Noether supercurrent operator mixing from lattice perturbation theory

TL;DR

This paper computes the one-loop perturbative renormalization and operator mixing of the supercurrent in lattice ${ m N}=1$ Supersymmetric Yang-Mills theory, addressing operator mixing complexities on the lattice.

Contribution

It provides the first two rows of the supercurrent mixing matrix in lattice perturbation theory, including the renormalization of the supercurrent and gauge invariant mixing operator.

Findings

Determined mixing coefficients for supercurrent and related operators.

Performed calculations in both dimensional and lattice regularizations.

Used Wilson fermions with clover improvement on the lattice.

Abstract

In this work we present perturbative results for the renormalization of the supercurrent operator, $S_\mu$, in ${\cal N} =1$ Supersymmetric Yang-Mills theory. At the quantum level, this operator mixes with both gauge invariant and noninvariant operators, which have the same global transformation properties. In total, there are 13 linearly independent mixing operators of the same and lower dimensionality.
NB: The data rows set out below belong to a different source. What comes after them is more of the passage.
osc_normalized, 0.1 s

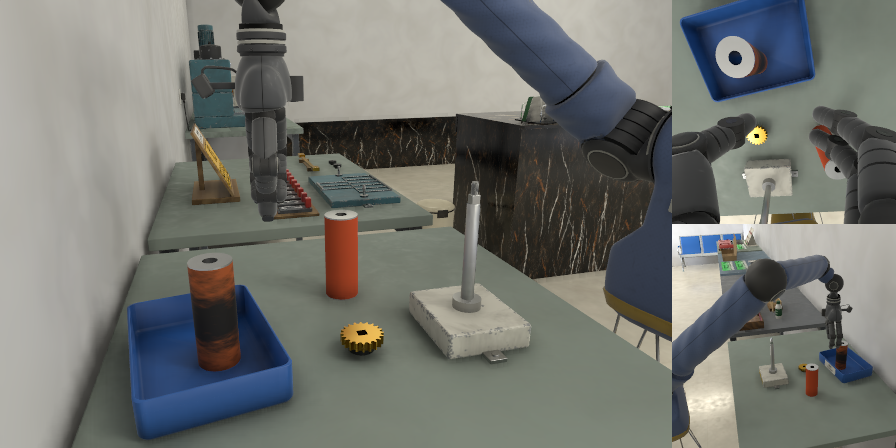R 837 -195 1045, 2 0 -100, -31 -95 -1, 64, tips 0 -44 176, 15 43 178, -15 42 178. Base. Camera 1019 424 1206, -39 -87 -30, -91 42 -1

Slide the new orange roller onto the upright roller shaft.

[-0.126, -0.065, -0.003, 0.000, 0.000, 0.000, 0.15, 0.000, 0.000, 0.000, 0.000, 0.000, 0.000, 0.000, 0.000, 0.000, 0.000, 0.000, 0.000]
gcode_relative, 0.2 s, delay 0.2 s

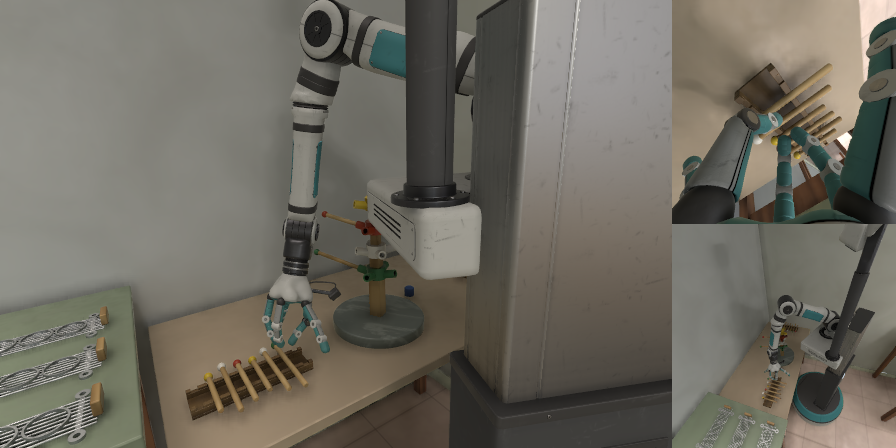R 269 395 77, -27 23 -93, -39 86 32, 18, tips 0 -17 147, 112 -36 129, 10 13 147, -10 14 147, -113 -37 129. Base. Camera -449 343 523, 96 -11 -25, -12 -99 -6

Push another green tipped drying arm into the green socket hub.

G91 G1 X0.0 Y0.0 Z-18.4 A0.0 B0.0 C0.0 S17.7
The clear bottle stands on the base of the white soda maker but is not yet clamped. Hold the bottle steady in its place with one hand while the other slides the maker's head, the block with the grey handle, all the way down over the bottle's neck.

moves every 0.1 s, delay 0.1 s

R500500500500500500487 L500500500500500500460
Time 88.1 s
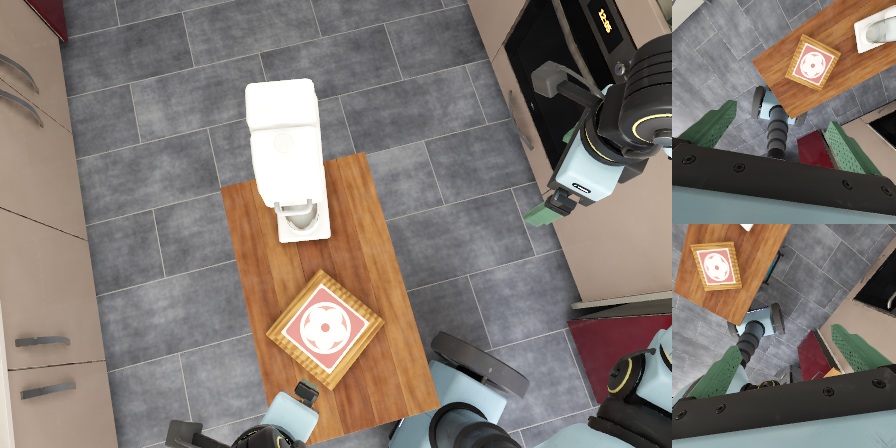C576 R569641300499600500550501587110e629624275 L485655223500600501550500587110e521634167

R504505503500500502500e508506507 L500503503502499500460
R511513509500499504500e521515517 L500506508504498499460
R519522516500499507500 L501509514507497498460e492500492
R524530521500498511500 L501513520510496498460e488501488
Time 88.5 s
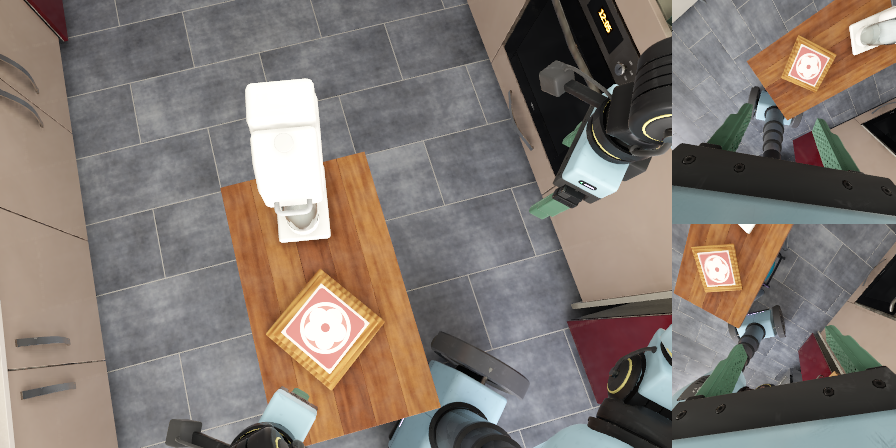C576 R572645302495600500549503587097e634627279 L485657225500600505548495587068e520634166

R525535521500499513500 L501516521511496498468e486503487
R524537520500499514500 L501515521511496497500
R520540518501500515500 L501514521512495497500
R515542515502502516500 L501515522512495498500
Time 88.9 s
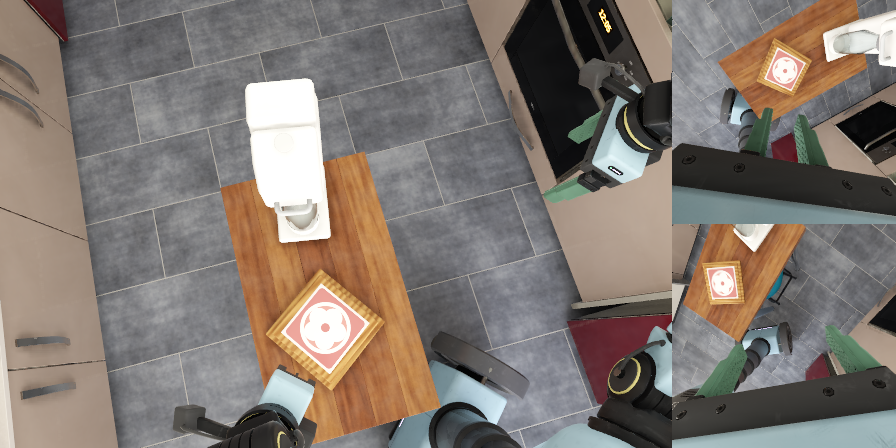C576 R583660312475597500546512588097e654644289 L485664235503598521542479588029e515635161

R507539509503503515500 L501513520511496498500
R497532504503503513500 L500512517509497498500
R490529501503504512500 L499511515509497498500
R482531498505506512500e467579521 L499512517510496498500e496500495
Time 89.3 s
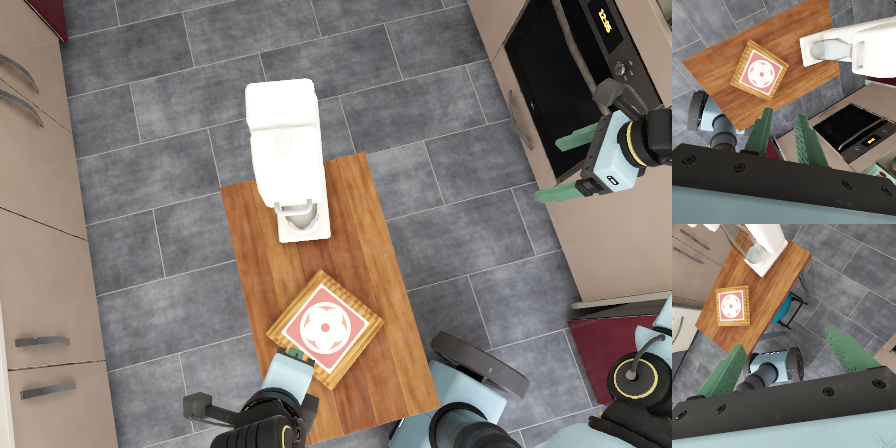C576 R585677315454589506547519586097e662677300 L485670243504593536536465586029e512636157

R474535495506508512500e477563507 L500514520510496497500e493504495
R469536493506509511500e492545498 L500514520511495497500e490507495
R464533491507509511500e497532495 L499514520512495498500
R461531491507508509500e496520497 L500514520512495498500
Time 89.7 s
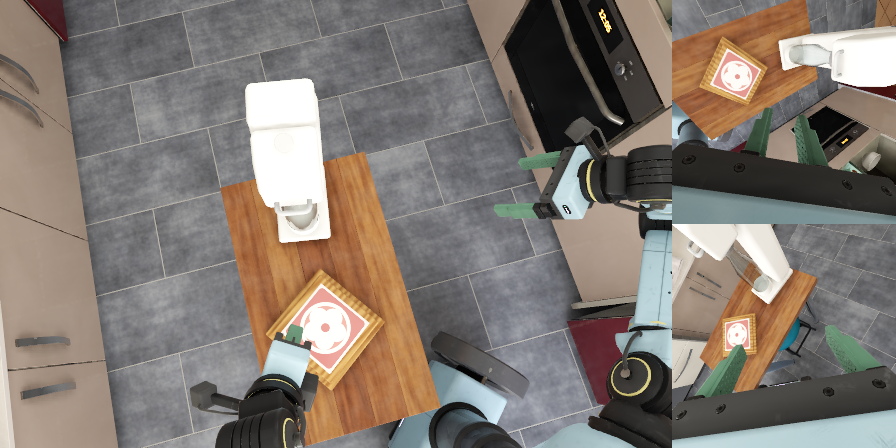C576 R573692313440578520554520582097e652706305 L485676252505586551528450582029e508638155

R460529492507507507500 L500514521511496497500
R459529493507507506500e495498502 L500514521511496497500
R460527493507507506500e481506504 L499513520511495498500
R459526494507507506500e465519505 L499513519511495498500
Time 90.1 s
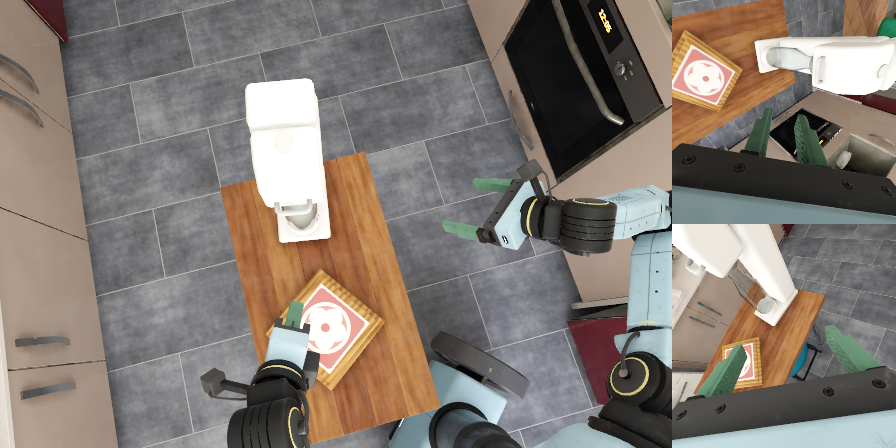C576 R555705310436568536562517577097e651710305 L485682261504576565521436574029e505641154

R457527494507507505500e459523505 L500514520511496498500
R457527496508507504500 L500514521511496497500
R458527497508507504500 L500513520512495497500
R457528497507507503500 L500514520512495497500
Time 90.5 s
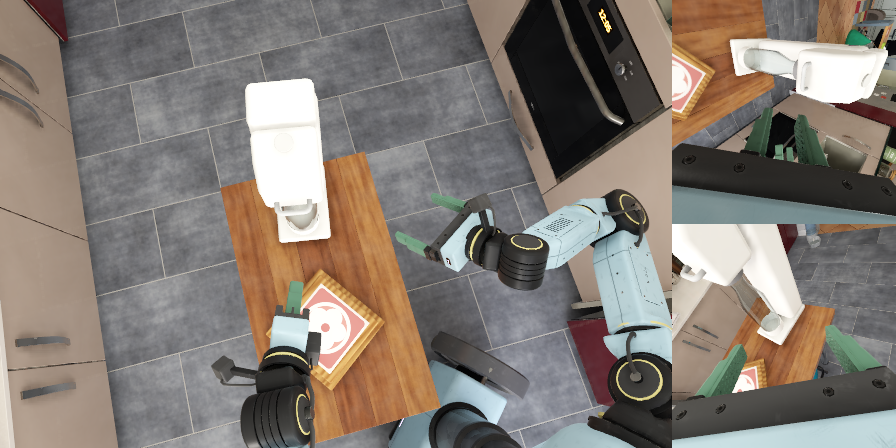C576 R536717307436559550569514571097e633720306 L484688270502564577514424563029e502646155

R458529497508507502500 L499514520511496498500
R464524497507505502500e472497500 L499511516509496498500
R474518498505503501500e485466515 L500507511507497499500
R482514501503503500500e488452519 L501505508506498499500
We determine, via lattice perturbation theory, the first two rows of the mixing matrix, which refer to the renormalization of $S_\mu$, and of the gauge invariant mixing operator, $T_\mu$. To extract these mixing coefficients in the ${\overline{\rm MS}}$ renormalization scheme and at one-loop order, we compute the relevant two-point and three-point Green's functions of $S_\mu$ and $T_\mu$ in two regularizations: dimensional and lattice. On the lattice, we employ the plaquette gluonic action and for the gluinos we use the fermionic Wilson action with clover improvement.